Open seanconnollydev opened 11 years ago

seanconnollydev commented 11 years ago

It is prohibitively difficult to support new API calls. While the classes are relatively easy and safe to work with once established, every new case requires new classes or new combinations of classes (e.g. TeamPlayerCollection, LeagueTeamPlayerCollection, Leagues, GameLeauges, etc.).

I would like to explore new patterns for simplifying the addition of new API calls. Yahoo has defined structures (resources, collections, sub-resources) that can be enforced in code.

The first thing I would like to try is the use of dynamic typing paired with a clean service request builder syntax (e.g. Resource.WithKey("nfl")).

seanconnollydev commented 11 years ago

In the spirit of getting better at thinking through requirements, here are some thoughts to help me steer towards the optimal solution.

seanconnollydev commented 11 years ago

Some terminology that might be useful:

Some examples:

_service.Get<Game>("nfl").AndIts<Leagues>("key1", "key2");
_service.Get<Game>("nfl").Includes<Leagues>("key1", "key2");
_service.Get<Game>("nfl").With<Leagues>("key1", "key2");

LeagueRequest leagueRequest = _service.Get<League>("league_key");
TeamRequest teamRequest = leagueRequest.Include<Teams>("key1", "key2")
teamRequest.Include<TeamStats>();
teamRequest.Include<TeamDraftResults>();

Given the above block, I like "Include" better. It works OK with the single line case:

_service.Get<Game>("nfl").Include<Leagues>();
seanconnollydev commented 11 years ago

Another option is to use terminology like AsSubResorceOf. For example:

_service.Get().AsSubResourceOf("nfl");

However, I think this will not as easily support the case with multiple sub-resources.

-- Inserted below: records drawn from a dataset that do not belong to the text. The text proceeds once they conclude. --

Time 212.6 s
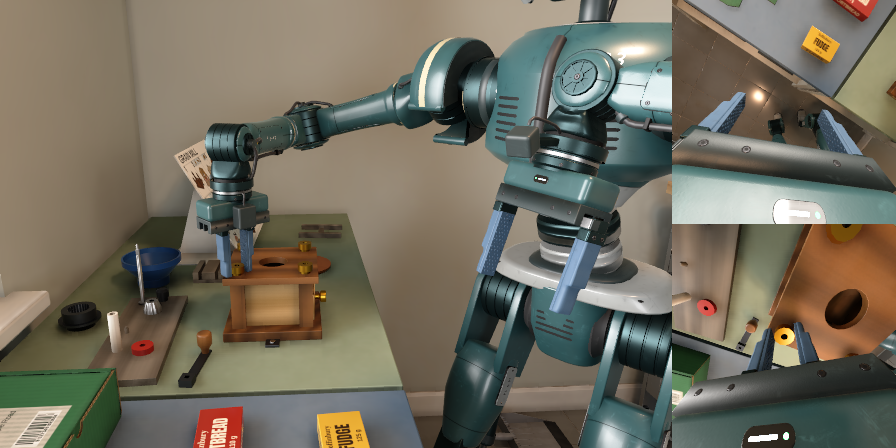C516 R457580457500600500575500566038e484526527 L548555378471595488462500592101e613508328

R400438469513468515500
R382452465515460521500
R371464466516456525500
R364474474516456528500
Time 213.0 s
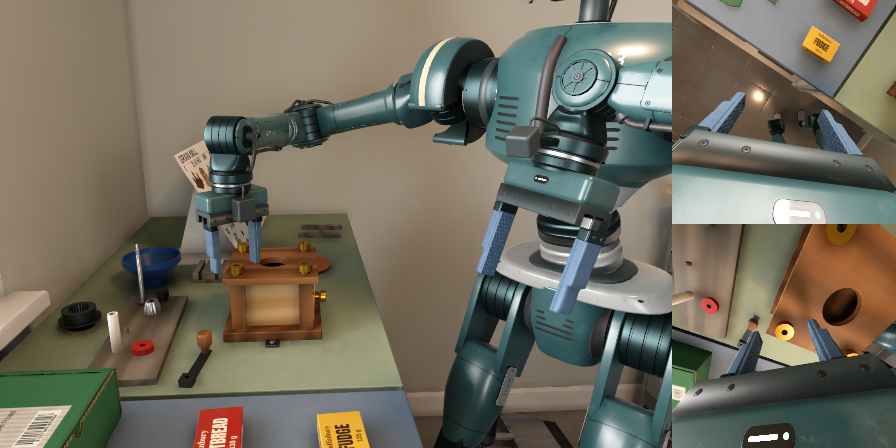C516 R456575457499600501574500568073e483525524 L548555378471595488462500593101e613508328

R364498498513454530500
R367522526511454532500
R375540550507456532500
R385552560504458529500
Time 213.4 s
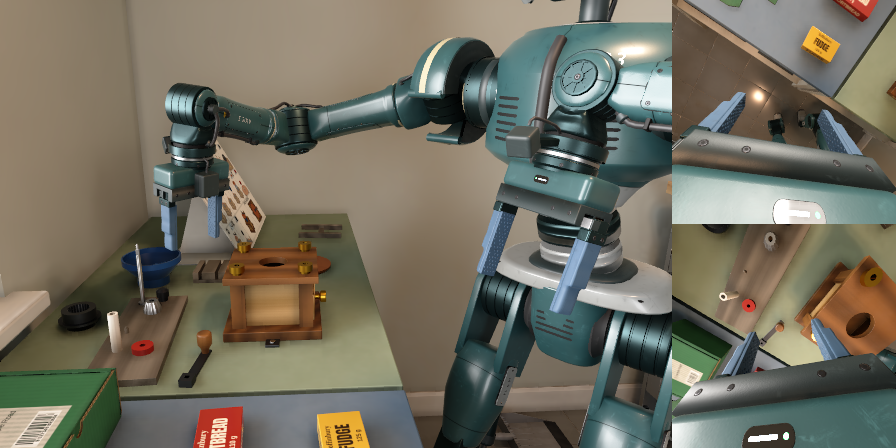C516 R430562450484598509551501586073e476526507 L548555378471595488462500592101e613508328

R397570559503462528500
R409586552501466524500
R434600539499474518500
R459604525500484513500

seanconnollydev commented 11 years ago

I think the above pattern will work for creating clean requests, but it doesn't really solve type safety.

One thing I can consider is type safety with simple, single resource calls and dynamic objects with anything that requires a sub-resource.

I can also consider a pattern where the parent resource's type is passed as an argument to a sub-resource.

seanconnollydev commented 11 years ago

Linq kind of solves this problem I think so it might be worth taking a peek at.

seanconnollydev commented 11 years ago

DynamicObject and ExpandoObject both only have run-time checking. I think the problem I am trying solve is somewhat different. Given a method call or series of method calls, the type of result should be predictable so I think there is still an opportunity for compile-time checking. I could create a new type for each combination of call, but I am trying to avoid a proliferation of types and adding unnecessary work.